Il n’y a rien à en faire. Alors Watteau n’en fait rien. Il ne représente pas l’homme de son temps. Il le déguise en figurant de la comédie italienne. C’est Mezzetin, c’est Arlequin, c’est Scaramouche. Ce n’est plus un sujet de Louis XIV, mais c’est un homme. Le pantin, c’était le courtisan de l’Œil de Bœuf, avec sa carapace somptueuse et dissimulatrice, la tête enfouie sous les blondes cascades et les gros bouillons de la perruque, le corps dans l’embarras des hingraves, le tuyautage des canons, le pied écrasé par les touffes de ruban. Les peintres s’en tiraient, d’ordinaire, en masquant le buste et le corps par un immense et lourd drapé, que le coude soulevait avec effort afin qu’apparût par-dessous le galbe des deux jambes. C’était un gros poids mort qui s’ajoutait au poids mort de la perruque.

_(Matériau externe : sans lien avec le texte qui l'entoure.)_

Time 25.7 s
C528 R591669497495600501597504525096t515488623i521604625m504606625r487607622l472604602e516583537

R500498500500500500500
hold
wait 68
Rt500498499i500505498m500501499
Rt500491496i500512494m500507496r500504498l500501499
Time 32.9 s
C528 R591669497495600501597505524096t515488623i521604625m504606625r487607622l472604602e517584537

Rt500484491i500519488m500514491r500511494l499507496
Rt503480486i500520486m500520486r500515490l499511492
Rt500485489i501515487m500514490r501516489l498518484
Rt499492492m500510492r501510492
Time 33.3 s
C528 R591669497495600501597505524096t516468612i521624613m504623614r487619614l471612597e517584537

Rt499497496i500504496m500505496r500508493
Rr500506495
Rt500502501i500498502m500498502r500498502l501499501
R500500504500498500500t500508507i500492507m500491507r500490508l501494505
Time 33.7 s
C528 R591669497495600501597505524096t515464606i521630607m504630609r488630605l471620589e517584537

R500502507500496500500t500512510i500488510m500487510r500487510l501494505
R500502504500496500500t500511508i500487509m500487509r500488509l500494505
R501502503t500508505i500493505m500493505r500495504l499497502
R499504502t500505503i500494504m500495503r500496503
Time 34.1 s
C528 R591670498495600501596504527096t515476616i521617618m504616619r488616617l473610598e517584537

Mais il fallait bien, même en ce siècle idéaliste, représenter les gens à peu près tels qu’ils étaient. Watteau survient et n’en a cure. Il ne se soucie pas de faire les gens tels qu’ils sont : il leur ôte leur perruque, et par là, il leur restitue le caractère, qu’on n’avait guère aperçu depuis les Clouet, sauf dans les rares exceptions où il tient tout entier dans le nez, les yeux et le menton. Il leur restitue surtout leurs « airs de tête » particuliers.

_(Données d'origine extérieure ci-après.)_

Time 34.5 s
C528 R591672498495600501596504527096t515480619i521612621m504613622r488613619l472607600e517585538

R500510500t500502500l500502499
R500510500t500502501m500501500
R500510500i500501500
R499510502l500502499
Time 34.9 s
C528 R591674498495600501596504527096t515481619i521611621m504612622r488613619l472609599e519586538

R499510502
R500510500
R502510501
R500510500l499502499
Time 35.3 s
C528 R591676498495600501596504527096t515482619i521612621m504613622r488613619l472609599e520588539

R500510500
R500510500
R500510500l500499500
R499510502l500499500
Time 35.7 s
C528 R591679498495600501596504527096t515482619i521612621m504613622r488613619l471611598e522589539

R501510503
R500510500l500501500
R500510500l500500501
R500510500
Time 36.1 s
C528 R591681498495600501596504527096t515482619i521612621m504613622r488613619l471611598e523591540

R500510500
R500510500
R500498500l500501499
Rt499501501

Ce qui a le plus contribué à uniformiser les figures du grand siècle, en effet, c’est la perruque, ce cadre qui empiète sur le portrait. Elle laisse bien apparaître la physionomie : l’assurance ou la fuite du regard, le pincement ou la gourmandise des lèvres, la contraction ou l’enflure des joues, l’impertinence du nez ou sa résignation, et jusqu’à un certain point l’avance du menton ou sa retraite, et Fagon, par exemple, malgré sa perruque, se révèle à nous. Mais le reste : la construction du col, l’attache de la mâchoire, comme les oreilles sont collées, comme les cheveux sont nés et plantés, où va le front et surtout quel est de développement du crâne, qui le saura ? La perruque ramène tout à un même gabarit, — pittoresque, d’ailleurs, et permettant bien des effets de couleur, mais émoussant le caractère qu’avaient au plus haut point les têtes de Clouet, que recouvreront celles de Chardin, La Tour ou Perronneau, à mesure que la perruque diminuera, et qu’elles ont tout à fait lorsqu’elle est remplacée par un bonnet ou quelque mazulipatam.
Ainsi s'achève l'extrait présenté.